Warfare

Warfare

The close relationship between horses and humans has changed us both. People have remade horses, creating dozens of breeds in our efforts to make horses faster, stronger, bigger, or smaller.

But horses have also changed us. The ways we travel, trade, play, work—and even fight wars—have all been profoundly shaped by our use of horses. For example, a warrior on horseback or horse-drawn chariot was the ultimate weapon for more than 3,000 years of our history. Time after time, from Asia to Europe to the Americas, the use of horses in war has changed the balance of power between civilizations.

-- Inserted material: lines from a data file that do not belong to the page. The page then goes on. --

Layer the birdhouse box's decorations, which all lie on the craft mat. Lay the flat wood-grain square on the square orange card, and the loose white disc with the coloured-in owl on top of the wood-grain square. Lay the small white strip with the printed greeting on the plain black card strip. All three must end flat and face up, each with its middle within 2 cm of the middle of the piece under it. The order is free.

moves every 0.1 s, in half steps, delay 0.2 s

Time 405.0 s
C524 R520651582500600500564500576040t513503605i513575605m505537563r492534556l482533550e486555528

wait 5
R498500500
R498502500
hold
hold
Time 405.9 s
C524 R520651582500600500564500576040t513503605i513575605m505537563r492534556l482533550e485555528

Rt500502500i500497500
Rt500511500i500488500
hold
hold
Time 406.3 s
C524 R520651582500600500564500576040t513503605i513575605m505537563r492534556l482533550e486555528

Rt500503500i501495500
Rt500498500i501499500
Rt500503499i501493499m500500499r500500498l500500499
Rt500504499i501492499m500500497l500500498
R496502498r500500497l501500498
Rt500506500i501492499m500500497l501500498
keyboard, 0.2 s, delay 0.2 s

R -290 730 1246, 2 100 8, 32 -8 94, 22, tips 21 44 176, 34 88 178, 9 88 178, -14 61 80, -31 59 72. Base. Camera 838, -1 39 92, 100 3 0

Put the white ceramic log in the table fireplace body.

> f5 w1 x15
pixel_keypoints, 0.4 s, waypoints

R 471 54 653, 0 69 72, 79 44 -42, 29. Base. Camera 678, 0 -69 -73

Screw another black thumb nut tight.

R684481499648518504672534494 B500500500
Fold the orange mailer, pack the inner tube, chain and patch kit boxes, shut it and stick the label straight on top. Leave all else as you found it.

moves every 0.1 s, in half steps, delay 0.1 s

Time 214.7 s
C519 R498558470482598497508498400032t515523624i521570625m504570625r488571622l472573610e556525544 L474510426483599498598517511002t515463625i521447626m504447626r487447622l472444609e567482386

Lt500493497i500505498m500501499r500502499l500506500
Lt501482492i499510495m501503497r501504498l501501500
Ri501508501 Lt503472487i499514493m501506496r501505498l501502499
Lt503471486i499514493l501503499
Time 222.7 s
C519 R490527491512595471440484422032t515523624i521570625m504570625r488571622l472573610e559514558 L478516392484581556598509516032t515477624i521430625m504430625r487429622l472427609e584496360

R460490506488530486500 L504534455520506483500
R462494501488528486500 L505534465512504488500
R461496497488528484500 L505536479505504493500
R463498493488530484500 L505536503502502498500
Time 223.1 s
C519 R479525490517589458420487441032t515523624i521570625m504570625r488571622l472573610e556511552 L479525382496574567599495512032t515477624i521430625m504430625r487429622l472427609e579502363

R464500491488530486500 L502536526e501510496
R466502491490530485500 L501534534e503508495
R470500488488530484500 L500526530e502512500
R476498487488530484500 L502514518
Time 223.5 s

  • Around 900 B.C., the Scythians were among the first mounted archers and fighters. This group of nomadic Asian warriors repeatedly raided the ancient Greeks, who’d never before seen a person on horseback.
  • For roughly a thousand years, from about the 800s to the late 1800s, warfare in Japan was dominated by samurai, an elite class of warriors who used horses as their special weapons.
  • In 1532, 168 Spanish soldiers—including 62 on horseback—won the battle against 80,000 Inca foot soldiers by attacking the crowd on horseback and slicing through their quilted armor with steel weapons.

Horses continued to define military tactics well into the 1900s, until these animals finally became outmoded by machine guns, tanks, airplanes, and other modern weapons.